In the North only a small minority argued for abolition, while in the South an equally small minority advocated the unrestrained growth of a slave empire, but as is so often the case, the extremists on both sides soon began to dominate, then to define the argument. The notion that the Negro might be freed and made the equal of the white man was hardly more popular in the North than in the South, and what was to be done with the slaves in the event that slavery could be ended (if possible by gradual, peaceful means, with the slave owners compensated) remained a vexatious if academic question in American politics. The idea of repatriating the slaves to Africa was eventually responsible for the creation of Liberia, and the somewhat more practical idea of settling the slaves in a state or territory of their own was often discussed, but without much conviction or energy.

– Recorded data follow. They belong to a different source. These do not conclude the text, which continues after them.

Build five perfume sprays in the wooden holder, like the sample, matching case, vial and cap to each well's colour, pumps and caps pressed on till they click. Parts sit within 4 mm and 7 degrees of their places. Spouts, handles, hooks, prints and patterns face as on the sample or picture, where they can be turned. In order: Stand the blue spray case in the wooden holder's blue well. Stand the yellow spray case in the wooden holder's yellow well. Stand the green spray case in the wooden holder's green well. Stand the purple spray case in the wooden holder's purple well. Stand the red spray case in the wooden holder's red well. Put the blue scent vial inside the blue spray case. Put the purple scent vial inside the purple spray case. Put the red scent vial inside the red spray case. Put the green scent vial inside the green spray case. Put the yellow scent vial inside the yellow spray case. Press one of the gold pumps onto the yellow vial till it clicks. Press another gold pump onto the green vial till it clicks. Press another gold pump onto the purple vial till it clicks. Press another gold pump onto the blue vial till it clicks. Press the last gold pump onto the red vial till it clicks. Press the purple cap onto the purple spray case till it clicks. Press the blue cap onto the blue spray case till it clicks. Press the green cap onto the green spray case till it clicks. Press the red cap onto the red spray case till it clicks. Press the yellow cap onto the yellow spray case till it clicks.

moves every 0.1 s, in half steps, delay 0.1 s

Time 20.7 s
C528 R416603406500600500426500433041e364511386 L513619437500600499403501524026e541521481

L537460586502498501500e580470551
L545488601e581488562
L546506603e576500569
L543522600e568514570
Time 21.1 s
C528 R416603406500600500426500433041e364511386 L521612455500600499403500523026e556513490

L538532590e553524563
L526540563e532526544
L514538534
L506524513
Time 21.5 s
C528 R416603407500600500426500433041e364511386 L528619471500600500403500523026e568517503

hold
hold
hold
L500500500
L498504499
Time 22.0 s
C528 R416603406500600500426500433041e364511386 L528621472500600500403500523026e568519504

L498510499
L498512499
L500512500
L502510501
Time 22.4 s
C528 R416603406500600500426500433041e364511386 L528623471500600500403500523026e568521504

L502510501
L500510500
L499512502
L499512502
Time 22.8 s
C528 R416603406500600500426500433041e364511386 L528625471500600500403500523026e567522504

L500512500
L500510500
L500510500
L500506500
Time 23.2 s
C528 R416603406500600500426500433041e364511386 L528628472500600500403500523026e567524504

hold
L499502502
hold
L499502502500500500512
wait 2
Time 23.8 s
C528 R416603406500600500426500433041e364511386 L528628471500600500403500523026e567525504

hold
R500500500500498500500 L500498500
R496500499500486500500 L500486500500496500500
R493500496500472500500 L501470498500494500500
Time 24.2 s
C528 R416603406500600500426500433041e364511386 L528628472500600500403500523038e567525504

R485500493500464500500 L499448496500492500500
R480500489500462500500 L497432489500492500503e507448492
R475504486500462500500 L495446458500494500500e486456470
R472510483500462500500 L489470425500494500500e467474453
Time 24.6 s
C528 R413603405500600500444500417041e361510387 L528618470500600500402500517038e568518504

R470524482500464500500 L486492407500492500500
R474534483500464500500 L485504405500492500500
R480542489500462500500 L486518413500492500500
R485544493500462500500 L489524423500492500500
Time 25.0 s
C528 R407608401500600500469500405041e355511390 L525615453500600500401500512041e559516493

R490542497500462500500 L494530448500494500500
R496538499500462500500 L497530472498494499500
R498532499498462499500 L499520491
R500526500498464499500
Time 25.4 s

The fight over the annexation of Texas brought the slavery issue once again into sharp focus as the great national political divide, to the discomfort of many, but the matter was sealed when the Texans shrewdly set in motion negotiations in London to make the Republic of Texas part of the British Empire. Even staunch nonannexationists were startled and dismayed at the prospect of the British Empire reappearing on North American soil. This threat was one of the many factors that led to proannexationist James K. Polk’s victory in the presidential election of 1844, and to the subsequent annexation of Texas (which succeeded only by the skin of its teeth). Polk and the Southerners—not to speak of the Texans themselves, once they had joined the Union—had a greater ambition, however, which was to seize as much Mexican territory as they could, at least everything north of the Rio Grande. The unsettled dispute over the southern
border of Texas, which had festered from the very beginning of the Texas Republic as a sore point between the Texans and Mexico, seemed tailor-made as a cause for war, if only the Mexicans could be provoked into beginning it. The Mexicans claimed that their border with Texas was on the Nueces River, while the Texans (and now the United States) argued that it was on the Rio Grande—a difference of about 120 miles. It was not much as a cause for war, but it was enough. Polk moved U.S. forces into the disputed region, calculating that their presence there would sooner or later provoke Mexico to fight.
The maneuverings that were to lead to the Mexican War were the background against which Ulysses and Julia’s engagement took place, meaning that during a great part of that time he was absent, as the Fourth Infantry was moved first to Nachitoches for a year, on the western edge of Louisiana, close to Texas, and then, via New Orleans, to Corpus Christi, Texas, a small part of a military show that was intended to overbear the Mexicans, and impress them with the might and the serious intentions of the United States. Grant was an unenthusiastic bit player in this drama—he was no friend to slavery, he disliked the idea of using the army to provoke the Mexicans into a war they would lose, and he had no great desire to fight Mexicans or anybody else. On top of which duty kept him separated from Julia, and from pressing Colonel Dent to agree to an earlier marriage.